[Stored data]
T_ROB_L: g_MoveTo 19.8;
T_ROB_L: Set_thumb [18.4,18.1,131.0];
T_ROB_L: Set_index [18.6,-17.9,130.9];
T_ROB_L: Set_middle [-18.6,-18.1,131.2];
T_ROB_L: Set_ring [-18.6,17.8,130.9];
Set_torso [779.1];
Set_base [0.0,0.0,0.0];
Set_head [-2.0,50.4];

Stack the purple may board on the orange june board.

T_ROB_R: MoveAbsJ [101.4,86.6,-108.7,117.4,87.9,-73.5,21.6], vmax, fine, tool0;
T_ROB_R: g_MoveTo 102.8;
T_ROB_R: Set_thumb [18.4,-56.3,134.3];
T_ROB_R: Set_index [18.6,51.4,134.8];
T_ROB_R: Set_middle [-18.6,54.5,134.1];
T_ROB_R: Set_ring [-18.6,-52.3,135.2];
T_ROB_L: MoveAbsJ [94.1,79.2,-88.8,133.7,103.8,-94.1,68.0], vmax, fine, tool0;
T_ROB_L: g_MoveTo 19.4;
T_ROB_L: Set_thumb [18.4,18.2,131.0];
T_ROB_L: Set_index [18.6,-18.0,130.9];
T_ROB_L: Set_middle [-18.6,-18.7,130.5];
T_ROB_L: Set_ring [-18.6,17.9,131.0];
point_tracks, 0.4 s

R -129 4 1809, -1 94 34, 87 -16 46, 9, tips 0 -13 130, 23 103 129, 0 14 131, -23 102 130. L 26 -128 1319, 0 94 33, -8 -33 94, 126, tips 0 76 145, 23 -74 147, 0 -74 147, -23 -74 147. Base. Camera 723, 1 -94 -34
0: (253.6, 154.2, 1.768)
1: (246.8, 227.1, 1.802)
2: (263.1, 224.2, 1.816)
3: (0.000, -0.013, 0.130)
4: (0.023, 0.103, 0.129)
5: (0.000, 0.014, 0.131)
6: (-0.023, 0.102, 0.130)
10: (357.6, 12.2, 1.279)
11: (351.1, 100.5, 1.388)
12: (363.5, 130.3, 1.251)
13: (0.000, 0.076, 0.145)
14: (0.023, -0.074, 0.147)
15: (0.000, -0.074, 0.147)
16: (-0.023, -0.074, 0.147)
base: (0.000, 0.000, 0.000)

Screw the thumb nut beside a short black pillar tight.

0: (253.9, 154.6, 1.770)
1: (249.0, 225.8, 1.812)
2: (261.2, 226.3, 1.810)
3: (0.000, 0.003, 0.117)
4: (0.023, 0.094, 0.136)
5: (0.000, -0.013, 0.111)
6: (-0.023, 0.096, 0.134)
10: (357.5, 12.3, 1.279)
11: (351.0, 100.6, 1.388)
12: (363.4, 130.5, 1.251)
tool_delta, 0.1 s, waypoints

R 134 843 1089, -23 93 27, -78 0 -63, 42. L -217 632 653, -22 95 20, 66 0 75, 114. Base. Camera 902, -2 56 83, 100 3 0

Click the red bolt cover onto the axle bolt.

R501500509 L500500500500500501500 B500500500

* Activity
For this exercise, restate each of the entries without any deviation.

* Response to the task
T_ROB_L: g_MoveTo 19.8;
T_ROB_L: Set_thumb [18.4,18.1,131.0];
T_ROB_L: Set_index [18.6,-17.9,130.9];
T_ROB_L: Set_middle [-18.6,-18.1,131.2];
T_ROB_L: Set_ring [-18.6,17.8,130.9];
Set_torso [779.1];
Set_base [0.0,0.0,0.0];
Set_head [-2.0,50.4];

Stack the purple may board on the orange june board.

T_ROB_R: MoveAbsJ [101.4,86.6,-108.7,117.4,87.9,-73.5,21.6], vmax, fine, tool0;
T_ROB_R: g_MoveTo 102.8;
T_ROB_R: Set_thumb [18.4,-56.3,134.3];
T_ROB_R: Set_index [18.6,51.4,134.8];
T_ROB_R: Set_middle [-18.6,54.5,134.1];
T_ROB_R: Set_ring [-18.6,-52.3,135.2];
T_ROB_L: MoveAbsJ [94.1,79.2,-88.8,133.7,103.8,-94.1,68.0], vmax, fine, tool0;
T_ROB_L: g_MoveTo 19.4;
T_ROB_L: Set_thumb [18.4,18.2,131.0];
T_ROB_L: Set_index [18.6,-18.0,130.9];
T_ROB_L: Set_middle [-18.6,-18.7,130.5];
T_ROB_L: Set_ring [-18.6,17.9,131.0];
point_tracks, 0.4 s

R -129 4 1809, -1 94 34, 87 -16 46, 9, tips 0 -13 130, 23 103 129, 0 14 131, -23 102 130. L 26 -128 1319, 0 94 33, -8 -33 94, 126, tips 0 76 145, 23 -74 147, 0 -74 147, -23 -74 147. Base. Camera 723, 1 -94 -34
0: (253.6, 154.2, 1.768)
1: (246.8, 227.1, 1.802)
2: (263.1, 224.2, 1.816)
3: (0.000, -0.013, 0.130)
4: (0.023, 0.103, 0.129)
5: (0.000, 0.014, 0.131)
6: (-0.023, 0.102, 0.130)
10: (357.6, 12.2, 1.279)
11: (351.1, 100.5, 1.388)
12: (363.5, 130.3, 1.251)
13: (0.000, 0.076, 0.145)
14: (0.023, -0.074, 0.147)
15: (0.000, -0.074, 0.147)
16: (-0.023, -0.074, 0.147)
base: (0.000, 0.000, 0.000)

Screw the thumb nut beside a short black pillar tight.

0: (253.9, 154.6, 1.770)
1: (249.0, 225.8, 1.812)
2: (261.2, 226.3, 1.810)
3: (0.000, 0.003, 0.117)
4: (0.023, 0.094, 0.136)
5: (0.000, -0.013, 0.111)
6: (-0.023, 0.096, 0.134)
10: (357.5, 12.3, 1.279)
11: (351.0, 100.6, 1.388)
12: (363.4, 130.5, 1.251)
tool_delta, 0.1 s, waypoints

R 134 843 1089, -23 93 27, -78 0 -63, 42. L -217 632 653, -22 95 20, 66 0 75, 114. Base. Camera 902, -2 56 83, 100 3 0

Click the red bolt cover onto the axle bolt.

R501500509 L500500500500500501500 B500500500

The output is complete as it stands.